Bressler v. McVey
Decision Date | 09 April 1910 |
Docket Number | 16,503 |
Citation | 108 P. 97,82 Kan. 341 |
Parties | G. W. BRESSLER, Appellee, v. GEORGE MCVEY, Appellant |
Court | Kansas Supreme Court |
Decided January, 1910.
Appeal from Norton district court; WILLIAM H. PRATT, judge.
Judgment reversed.
SYLLABUS BY THE COURT.
VERDICT -- Contrary to the Evidence -- Excessive or Inadequate Award. Where the sole question submitted to a jury is whether the plaintiff is entitled to recover upon a contract and there is no dispute concerning the amount nor any basis for a finding that the defendant owes a less sum than that claimed, a verdict for half the amount should not be received, and if received should be set aside as contrary to the evidence at the instance of either party.
J. R. Hamilton, for the appellant.
L. H. Thompson, for the appellee.
G. W. Bressler sued George McVey for a real-estate broker's commission. He asserted that a contract had been made by which if he found a purchaser he was to receive whatever the property brought in excess of $ 7000; that he had procured a customer ready and able to take it at $ 7500, but that the defendant, without just cause, refused to convey. While the answer was a general denial, the defense developed at the trial was that the plaintiff's agency was not exclusive, and that before his negotiations culminated a sale had been made to another buyer. There was no dispute as to the amount of the commission--the only controversy was whether it had been earned. The jury, however, returned a verdict for the plaintiff for $ 250, upon which judgment was rendered, from which the defendant appeals.
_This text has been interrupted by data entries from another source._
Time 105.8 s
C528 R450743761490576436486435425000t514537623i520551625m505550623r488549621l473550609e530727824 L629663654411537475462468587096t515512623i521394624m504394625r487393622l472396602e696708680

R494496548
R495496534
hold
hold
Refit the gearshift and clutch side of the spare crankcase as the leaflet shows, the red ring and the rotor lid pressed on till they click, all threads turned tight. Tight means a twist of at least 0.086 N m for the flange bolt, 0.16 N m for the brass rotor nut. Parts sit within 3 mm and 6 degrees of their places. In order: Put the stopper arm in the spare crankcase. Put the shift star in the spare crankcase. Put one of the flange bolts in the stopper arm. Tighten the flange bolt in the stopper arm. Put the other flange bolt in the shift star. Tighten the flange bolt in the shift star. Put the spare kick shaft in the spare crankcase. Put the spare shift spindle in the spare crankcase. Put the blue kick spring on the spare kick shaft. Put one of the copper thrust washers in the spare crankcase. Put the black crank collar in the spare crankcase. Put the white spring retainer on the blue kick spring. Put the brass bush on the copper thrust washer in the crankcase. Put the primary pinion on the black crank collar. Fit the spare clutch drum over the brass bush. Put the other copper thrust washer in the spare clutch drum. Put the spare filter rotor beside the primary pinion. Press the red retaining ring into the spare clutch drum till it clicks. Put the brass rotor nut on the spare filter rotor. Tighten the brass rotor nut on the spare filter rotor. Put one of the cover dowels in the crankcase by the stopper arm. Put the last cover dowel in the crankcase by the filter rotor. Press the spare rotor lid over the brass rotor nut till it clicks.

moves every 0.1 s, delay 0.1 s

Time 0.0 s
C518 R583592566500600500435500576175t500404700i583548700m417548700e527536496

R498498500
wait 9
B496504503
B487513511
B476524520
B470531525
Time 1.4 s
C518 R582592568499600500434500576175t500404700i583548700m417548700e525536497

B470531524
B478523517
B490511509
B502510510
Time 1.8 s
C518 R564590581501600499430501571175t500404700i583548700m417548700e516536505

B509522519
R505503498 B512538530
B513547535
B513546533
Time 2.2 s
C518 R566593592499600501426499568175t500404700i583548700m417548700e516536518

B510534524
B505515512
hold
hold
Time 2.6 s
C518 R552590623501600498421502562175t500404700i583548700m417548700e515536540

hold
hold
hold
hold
The appellant claims that the judgment should not stand because it is contrary to the evidence, inasmuch as, whatever view may have been taken of the conflicting testimony, the plaintiff was entitled to $ 500 or to nothing at all. The appellee seeks to answer this contention by saying that a party can not complain that a judgment against him is too small. That, however, is not the ground of the appellant's complaint. He finds fault with the judgment, not because it is not large enough, but because it rests upon a verdict utterly without support in the evidence. If the verdict could be construed as a finding in favor of the plaintiff it would support a judgment not merely for $ 250, but for $ 500. But it is no more for him than against him. If the jury believed his story they were bound to render a verdict for the full amount. In deciding that he was not entitled to $ 500 they in effect refused to accept his version of the matter. The case was not one where by discrediting a portion of his testimony his claim could be allowed in part, nor was there room for error in computation or for misapprehension in estimating the amount of recovery. The only question submitted to the jury was, Did the plaintiff earn his commission? The process by which the verdict was arrived at is perfectly obvious. If the plaintiff testified truly, the defendant owed him $ 500; if not, there was no indebtedness. The jury were called upon to determine which condition existed, but instead of doing so they assumed to settle the controversy by allowing one-half of the claim and disallowing the other half, no doubt with the idea that "splitting the difference" was a fair method of compromising the dispute. But in this they mistook their function. Each litigant, the defendant no less than the plaintiff, was entitled to an answer to the question the jury were impaneled to determine.